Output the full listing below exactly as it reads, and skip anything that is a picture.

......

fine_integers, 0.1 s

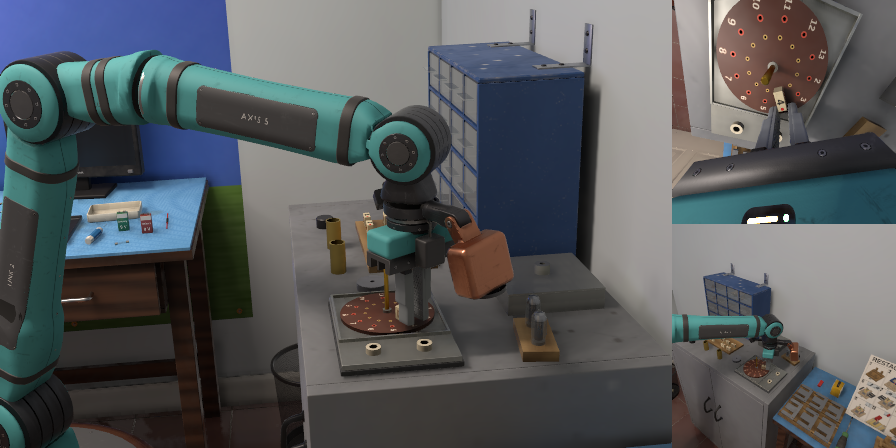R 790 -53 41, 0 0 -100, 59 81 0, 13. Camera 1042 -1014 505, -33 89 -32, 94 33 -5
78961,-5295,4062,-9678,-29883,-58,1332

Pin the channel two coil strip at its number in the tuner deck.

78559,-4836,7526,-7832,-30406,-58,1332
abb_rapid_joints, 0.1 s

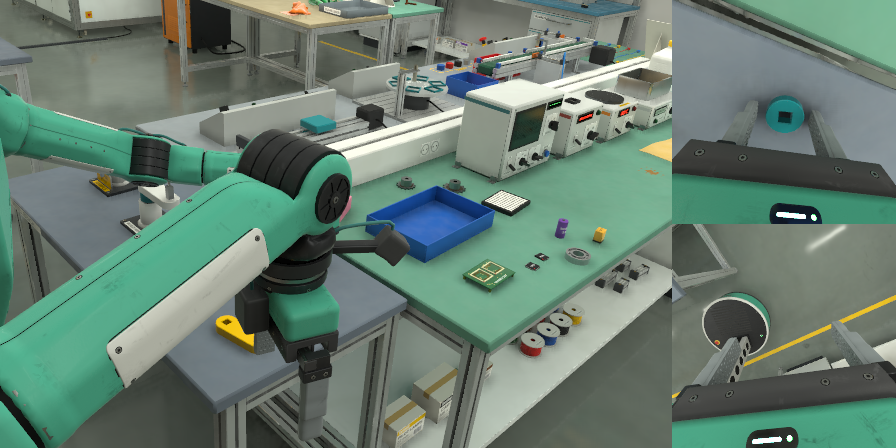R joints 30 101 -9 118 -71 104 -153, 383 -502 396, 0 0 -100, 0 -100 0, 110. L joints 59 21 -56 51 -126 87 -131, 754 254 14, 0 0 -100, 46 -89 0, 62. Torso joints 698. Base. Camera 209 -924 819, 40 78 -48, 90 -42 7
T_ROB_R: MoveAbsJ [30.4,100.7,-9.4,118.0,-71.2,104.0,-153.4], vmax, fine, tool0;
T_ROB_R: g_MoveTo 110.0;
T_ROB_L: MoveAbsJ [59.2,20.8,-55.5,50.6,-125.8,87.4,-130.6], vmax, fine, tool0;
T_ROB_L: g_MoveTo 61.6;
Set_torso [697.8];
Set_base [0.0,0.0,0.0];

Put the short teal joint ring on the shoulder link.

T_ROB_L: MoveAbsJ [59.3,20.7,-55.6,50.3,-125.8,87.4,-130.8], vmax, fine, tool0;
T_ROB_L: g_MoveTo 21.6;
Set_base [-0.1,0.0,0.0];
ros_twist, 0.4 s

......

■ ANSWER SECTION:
fine_integers, 0.1 s

R 790 -53 41, 0 0 -100, 59 81 0, 13. Camera 1042 -1014 505, -33 89 -32, 94 33 -5
78961,-5295,4062,-9678,-29883,-58,1332

Pin the channel two coil strip at its number in the tuner deck.

78559,-4836,7526,-7832,-30406,-58,1332
abb_rapid_joints, 0.1 s

R joints 30 101 -9 118 -71 104 -153, 383 -502 396, 0 0 -100, 0 -100 0, 110. L joints 59 21 -56 51 -126 87 -131, 754 254 14, 0 0 -100, 46 -89 0, 62. Torso joints 698. Base. Camera 209 -924 819, 40 78 -48, 90 -42 7
T_ROB_R: MoveAbsJ [30.4,100.7,-9.4,118.0,-71.2,104.0,-153.4], vmax, fine, tool0;
T_ROB_R: g_MoveTo 110.0;
T_ROB_L: MoveAbsJ [59.2,20.8,-55.5,50.6,-125.8,87.4,-130.6], vmax, fine, tool0;
T_ROB_L: g_MoveTo 61.6;
Set_torso [697.8];
Set_base [0.0,0.0,0.0];

Put the short teal joint ring on the shoulder link.

T_ROB_L: MoveAbsJ [59.3,20.7,-55.6,50.3,-125.8,87.4,-130.8], vmax, fine, tool0;
T_ROB_L: g_MoveTo 21.6;
Set_base [-0.1,0.0,0.0];
ros_twist, 0.4 s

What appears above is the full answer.